Я почувствовал, как кровь прилила к лицу, и подумал о Хаиме, Мигеле Доминго и Лурии Блас. Может, действительно мой долг перед Уиллом – продолжить то, во что он сам верил? Да, в моих силах помочь женщине, которую он любил, даже если она меня ненавидит.
Развернувшись и взмахнув на прощание копной своих черных волос и подолом желтого платья, она с силой распахнула стеклянную дверь кафе "Лос-Пончос".
* * *
В 10.17 я припарковался рядом с железнодорожной станцией компании "Амтрек" в Санта-Ане. От платформы в темноту уходили сужающиеся пучки рельсов. Было холодно и облачно.

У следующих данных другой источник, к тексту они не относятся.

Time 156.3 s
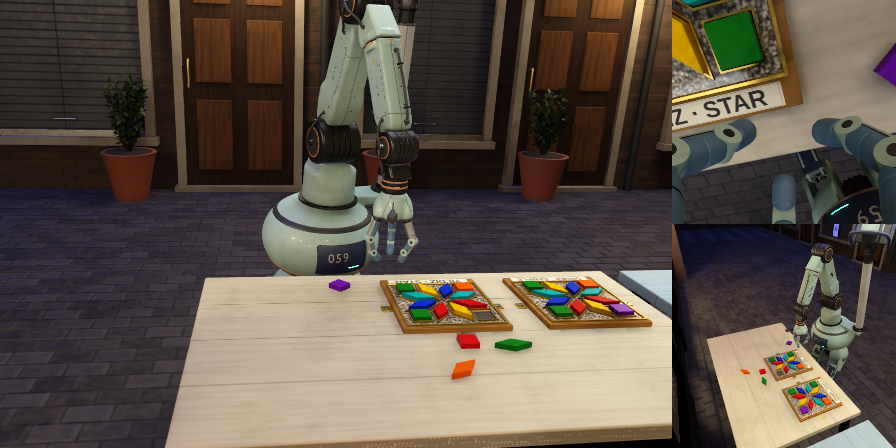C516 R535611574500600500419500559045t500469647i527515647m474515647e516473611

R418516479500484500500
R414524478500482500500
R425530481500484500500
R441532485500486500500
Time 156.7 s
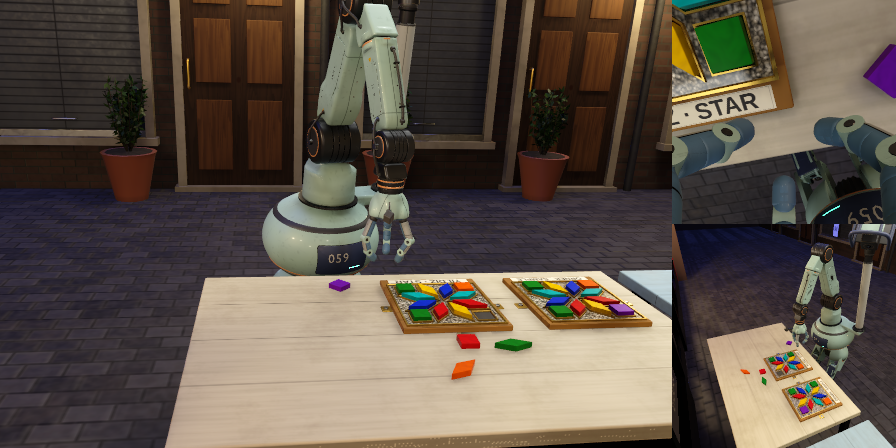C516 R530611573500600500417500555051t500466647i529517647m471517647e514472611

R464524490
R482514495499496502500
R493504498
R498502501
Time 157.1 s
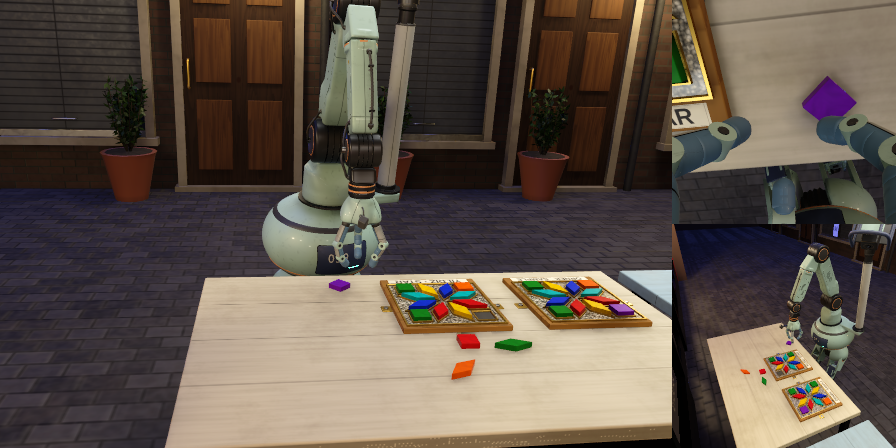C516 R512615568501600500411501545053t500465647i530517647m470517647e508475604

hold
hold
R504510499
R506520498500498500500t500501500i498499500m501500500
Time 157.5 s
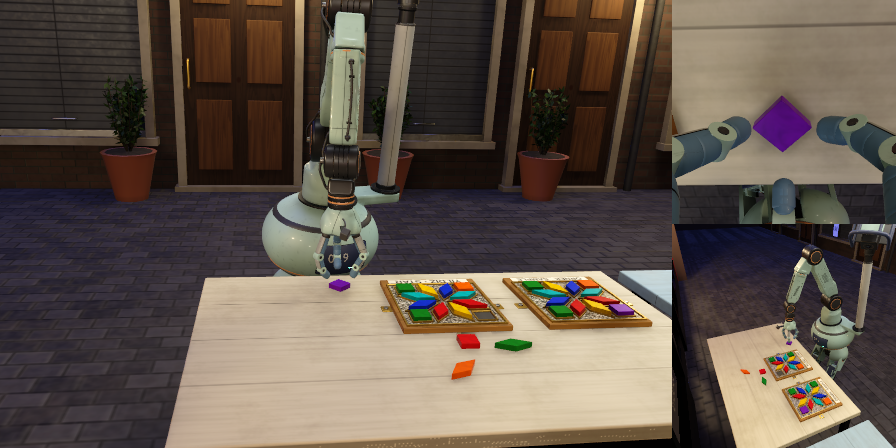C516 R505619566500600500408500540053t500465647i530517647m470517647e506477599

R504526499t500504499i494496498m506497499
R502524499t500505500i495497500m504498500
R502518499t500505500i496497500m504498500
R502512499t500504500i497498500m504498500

Диктор объявил о прибытии поезда из Коуст-Стар-лайт. Отодвинувшись в глубь зала для встречающих, я встал за пальмой в горшке. На деревянных скамейках зашевелились дремавшие пассажиры. Многодетная семья притиснулась вплотную к входным дверям. Минутой позже я почувствовал вибрацию и мерный грохот колес поезда. Он вынырнул из темноты и остановился у здания вокзала.
Я мельком заметил его через окно, потом он куда-то исчез и снова появился уже в здании вокзала. Точно такой же, как в моих снах: длинные светлые волосы и борода, большой живот; грузная голова низко посажена прямо на плечи, почти без шеи.
Он появился в зале ожидания с большим рюкзаком через плечо. Я вышел из-за пальмы.
Тор остановился, оглядывая меня и моргая прозрачно-голубыми глазами. Он скинул с плеча рюкзак и кивнул мне.
– Джо.
– Тор.
– Ты не вызвал копов, чтобы меня арестовать?
– Я сам коп.
– Вот те на. Не пугай меня. Я больше не хочу в тюрьму, это доконает меня.
У него был высокий и чистый голос. Когда он говорил, губы приоткрывались, но это трудно было назвать улыбкой.
Позади него протопала та самая семья, разделившись на две части. Отец тащил ребенка на плечах, и мальчик возвышался над Тором. Я никогда не сознавал, что он был невелик ростом, хотя и помнил его рост из сводки, полученной из тюрьмы в Коркоране – пять футов и шесть дюймов.